The symbol "<<" isn't defined, but assuming it means "shift left by a specified number of bits", the number of bits to shift should be "8*Nn" rather than "Nn".

Does "overflow" in the third paragraph refer to the same condition as "wrap" in the fifth paragraph? If so, the text should be combined and a single term used for consistency. If not, the differences between the two requirements should be explained. We would also suggest adding a note indicating that the reference code assumes the sequence number is the same length as the nonce.

The use of "Nonce" (capitalized) as a function and "nonce" (lower case) as a value may be confusing. We suggest instead that the function be named "ComputeNonce" or similar.
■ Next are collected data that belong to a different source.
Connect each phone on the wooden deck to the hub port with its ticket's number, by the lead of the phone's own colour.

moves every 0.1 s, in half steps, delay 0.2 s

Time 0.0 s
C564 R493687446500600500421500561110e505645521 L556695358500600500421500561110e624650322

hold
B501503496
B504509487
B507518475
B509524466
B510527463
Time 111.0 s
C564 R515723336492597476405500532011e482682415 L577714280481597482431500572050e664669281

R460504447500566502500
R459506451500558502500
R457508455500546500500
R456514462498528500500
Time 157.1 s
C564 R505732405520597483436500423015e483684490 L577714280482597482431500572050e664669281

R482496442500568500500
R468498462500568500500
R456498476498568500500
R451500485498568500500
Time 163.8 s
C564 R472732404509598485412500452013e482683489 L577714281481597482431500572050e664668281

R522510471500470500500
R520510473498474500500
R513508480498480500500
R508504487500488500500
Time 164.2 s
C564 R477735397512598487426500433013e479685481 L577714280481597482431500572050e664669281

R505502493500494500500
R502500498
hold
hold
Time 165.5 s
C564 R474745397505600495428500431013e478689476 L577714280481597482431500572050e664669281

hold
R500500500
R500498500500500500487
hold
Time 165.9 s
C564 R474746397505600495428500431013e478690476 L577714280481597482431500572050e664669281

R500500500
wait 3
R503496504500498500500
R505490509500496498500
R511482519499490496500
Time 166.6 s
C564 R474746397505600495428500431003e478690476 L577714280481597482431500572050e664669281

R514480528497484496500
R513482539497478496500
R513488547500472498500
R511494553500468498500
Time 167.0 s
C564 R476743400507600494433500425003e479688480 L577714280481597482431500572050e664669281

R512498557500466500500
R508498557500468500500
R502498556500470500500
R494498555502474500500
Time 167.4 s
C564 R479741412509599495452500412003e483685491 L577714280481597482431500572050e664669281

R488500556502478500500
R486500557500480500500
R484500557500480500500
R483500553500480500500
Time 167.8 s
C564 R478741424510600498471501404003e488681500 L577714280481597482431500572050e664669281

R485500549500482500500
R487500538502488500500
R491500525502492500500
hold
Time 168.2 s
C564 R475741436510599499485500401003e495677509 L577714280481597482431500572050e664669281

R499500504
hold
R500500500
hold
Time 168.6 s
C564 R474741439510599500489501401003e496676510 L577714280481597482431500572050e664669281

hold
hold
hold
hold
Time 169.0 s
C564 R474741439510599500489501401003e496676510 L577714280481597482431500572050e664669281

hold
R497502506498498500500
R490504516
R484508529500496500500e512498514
On a similar object-oriented programming note, it should be stated that the underlying "Seal" and "Open" functions are the ones determined by the "aead_id" property.

Guidance for future KEMs

From https://mailarchive.ietf.org/arch/msg/cfrg/ZcTCJkilzCDshxsIj7MwKHNlNuM/

As guidance for future revisions, we would recommend adding a section about the issues that need to be considered when adding support for other KEMs. There will presumably be industry interest in including post-quantum KEMs (as anticipated in Sec. 8.1), and there may also be interest in including RSA-based KEMs, for legacy support. The technical subtleties in adding such mechanisms include:

  • Assumptions about the relationship between the private key and the public key and the definition of the "pk()" function. For instance, GenerateKeyPair, listed as part of a KEM in Section 4, doesn't really need to be part of one (it's not part of RSA-KEM).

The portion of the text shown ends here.